Provisions and Offsets
As stated earlier, Social Security is complicated with subtle nuances. For example, you may receive information stating you’re going to receive a specific dollar amount each month from social security. However, depending on your situation, you may not actually receive that amount. It may be lower and here’s why.
If you work for a private company and are covered by social security, but your spouse works in a municipality where there’s a state pension, there are offsets to social security that you need to be aware of. In this instance, you need to perform some comprehensive research and/or seek the help of an expert who can help you understand the process.
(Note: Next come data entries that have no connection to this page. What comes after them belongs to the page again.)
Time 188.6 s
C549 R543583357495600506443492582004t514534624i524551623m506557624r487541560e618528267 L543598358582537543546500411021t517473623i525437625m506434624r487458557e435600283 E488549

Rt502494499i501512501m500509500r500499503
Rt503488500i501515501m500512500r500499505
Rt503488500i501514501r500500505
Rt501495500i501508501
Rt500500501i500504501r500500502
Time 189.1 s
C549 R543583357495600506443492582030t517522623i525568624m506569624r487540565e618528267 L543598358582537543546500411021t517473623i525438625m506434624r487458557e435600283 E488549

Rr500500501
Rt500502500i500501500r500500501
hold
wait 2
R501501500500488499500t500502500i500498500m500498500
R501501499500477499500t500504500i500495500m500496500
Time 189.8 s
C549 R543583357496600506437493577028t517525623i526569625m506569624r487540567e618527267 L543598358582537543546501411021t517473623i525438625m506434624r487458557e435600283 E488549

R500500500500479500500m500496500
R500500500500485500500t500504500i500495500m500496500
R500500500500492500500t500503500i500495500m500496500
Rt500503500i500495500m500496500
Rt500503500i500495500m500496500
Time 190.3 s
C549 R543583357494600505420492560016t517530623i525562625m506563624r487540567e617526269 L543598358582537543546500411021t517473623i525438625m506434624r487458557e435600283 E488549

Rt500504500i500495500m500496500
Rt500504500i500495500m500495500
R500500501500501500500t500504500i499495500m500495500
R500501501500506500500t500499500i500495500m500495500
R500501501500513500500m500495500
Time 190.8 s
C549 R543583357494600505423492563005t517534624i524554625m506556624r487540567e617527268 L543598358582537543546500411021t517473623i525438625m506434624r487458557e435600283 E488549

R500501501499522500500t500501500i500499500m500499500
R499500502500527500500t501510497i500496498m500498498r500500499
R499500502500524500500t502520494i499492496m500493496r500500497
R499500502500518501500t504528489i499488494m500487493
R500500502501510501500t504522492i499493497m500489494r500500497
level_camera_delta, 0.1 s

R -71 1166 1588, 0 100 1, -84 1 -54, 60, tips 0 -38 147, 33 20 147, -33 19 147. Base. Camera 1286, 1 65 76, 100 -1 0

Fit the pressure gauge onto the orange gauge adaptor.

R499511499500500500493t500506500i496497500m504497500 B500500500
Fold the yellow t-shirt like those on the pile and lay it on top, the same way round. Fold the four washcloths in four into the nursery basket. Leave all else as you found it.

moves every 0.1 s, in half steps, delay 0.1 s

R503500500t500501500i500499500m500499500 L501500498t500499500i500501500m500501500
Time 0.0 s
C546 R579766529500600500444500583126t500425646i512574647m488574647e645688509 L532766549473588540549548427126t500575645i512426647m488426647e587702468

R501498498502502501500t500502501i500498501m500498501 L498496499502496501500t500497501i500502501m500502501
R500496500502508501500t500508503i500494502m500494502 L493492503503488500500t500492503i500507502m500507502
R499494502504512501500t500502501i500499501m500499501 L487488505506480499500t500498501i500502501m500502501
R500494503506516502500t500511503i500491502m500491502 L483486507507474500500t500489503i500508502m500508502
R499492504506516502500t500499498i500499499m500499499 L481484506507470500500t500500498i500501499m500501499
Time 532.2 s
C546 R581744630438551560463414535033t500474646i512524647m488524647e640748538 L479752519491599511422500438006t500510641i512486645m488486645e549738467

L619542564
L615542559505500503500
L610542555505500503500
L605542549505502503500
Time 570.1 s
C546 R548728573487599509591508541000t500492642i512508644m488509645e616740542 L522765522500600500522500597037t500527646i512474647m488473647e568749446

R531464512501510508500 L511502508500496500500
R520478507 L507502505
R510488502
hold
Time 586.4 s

Years of Employment and Income Levels
When Social Security calculates your retirement benefit, they look at your earnings history. They take the 35 years where you had the most income and calculate the average index of monthly earnings to come up with your monthly amount. The good news is that the index they use will take into account inflation over the course of your career. But the bad news is that if you don’t have 35 years of employment, then you’ll get zeroes for those years. So, if you only have 34 years, you may want to work an extra year before collecting social security.
Your accountant has probably told you that you only need to keep your tax returns for seven years. However, when you start collecting social security retirement benefits, sometimes they have your income levels wrong. If you can’t prove your earnings were higher than what’s on file, then you may not receive as much money from Social Security as you should. So, it’s critical to check what Social Security has for your earnings on file. And it’s also important to keep records in case you run into this issue.
Social Security benefits are taxable. These benefits are considered income and you have to pay tax on them which is a surprise to most people. You need to plan when you should apply for your benefits if you:
- Are still working. You may want to delay taking the benefits until you retire or work part-time. If your income puts you in a higher tax bracket, your social security benefits may be taxed at the higher rate.
- Have to take required minimum distributions from a retirement account. You might want to consider the impact of that income from a retirement account on the Social Security benefits.
The last two pieces of advice:
- One, start researching Social Security long before you get into your retirement years, and
- Two, work with an expert to come up with a plan that works best for you and your personal situation.